In his pro se supplemental brief, defendant contends that the court failed to make a proper inquiry regarding a conflict with his assigned counsel. We reject that contention. It is well settled that courts must “ ‘carefully evaluate serious complaints about counsel’ ” and should substitute counsel in situations where defendant demonstrates “ ‘good cause,’ ” such as a conflict of interest or other irreconcilable conflict with counsel (People v. Linares, 2 N.Y.3d 507, 510, 780 N.Y.S.2d 529, 813 N.E.2d 609, quoting People v. Medina, 44 N.Y.2d 199, 207, 404 N.Y.S.2d 588, 375 N.E.2d 768; see People v. Sides, 75 N.Y.2d 822, 824, 552 N.Y.S.2d 555, 551 N.E.2d 1233). Here, when defendant sought to “fire” defense counsel, the court's duty to inquire was not triggered inasmuch as defendant made only “generalized complaints about counsel” (People v. Augustine, 89 A.D.3d 1238, 1240, 932 N.Y.S.2d 247, affd.21 N.Y.3d 949, 969 N.Y.S.2d 849, 991 N.E.2d 707; see Medina, 44 N.Y.2d at 208, 404 N.Y.S.2d 588, 375 N.E.2d 768). It was not until defense counsel received a copy of a complaint sent by defendant to the Grievance Committee approximately two months later that an irreconcilable conflict arose, at which time the court assigned new counsel.

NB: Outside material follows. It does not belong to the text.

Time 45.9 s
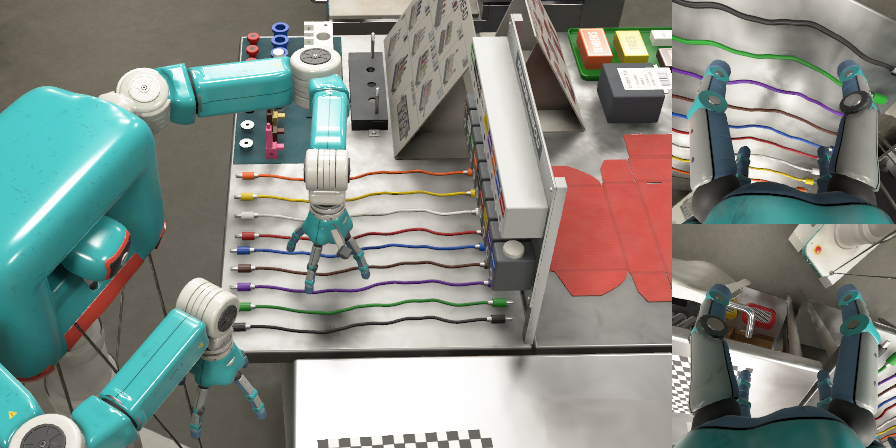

We reject defendant's further contentions in his pro se supplemental brief that the court erred in denying his request to withdraw his waiver of the probable cause and Huntley hearings and that defense counsel was ineffective for allowing him to waive those hearings. The record establishes that the waiver was made knowingly, voluntarily, and intelligently ( see People v. Boyd, 27 A.D.3d 1124, 1124, 812 N.Y.S.2d 206, lv. denied7 N.Y.3d 752, 819 N.Y.S.2d 878, 853 N.E.2d 249; People v. Ford, 249 A.D.2d 978, 978, 672 N.Y.S.2d 199, lv. denied92 N.Y.2d 924, 680 N.Y.S.2d 466, 703 N.E.2d 278), and defendant failed “to demonstrate the absence of strategic or other legitimate explanations” for defense counsel's waiver of those hearings (People v. Rivera, 71 N.Y.2d 705, 709, 530 N.Y.S.2d 52, 525 N.E.2d 698; see People v. Dennis, 206 A.D.2d 843, 844, 616 N.Y.S.2d 121, lv. denied84 N.Y.2d 867, 618 N.Y.S.2d 12, 642 N.E.2d 331; People v. Flemming, 191 A.D.2d 987, 988, 594 N.Y.S.2d 940, lv. denied82 N.Y.2d 717, 602 N.Y.S.2d 814, 622 N.E.2d 315; People v. Brown, 122 A.D.2d 546, 546, 505 N.Y.S.2d 474, lv. denied68 N.Y.2d 810, 507 N.Y.S.2d 1027, 499 N.E.2d 876).
It is hereby ORDERED that the judgment so appealed from is unanimously affirmed.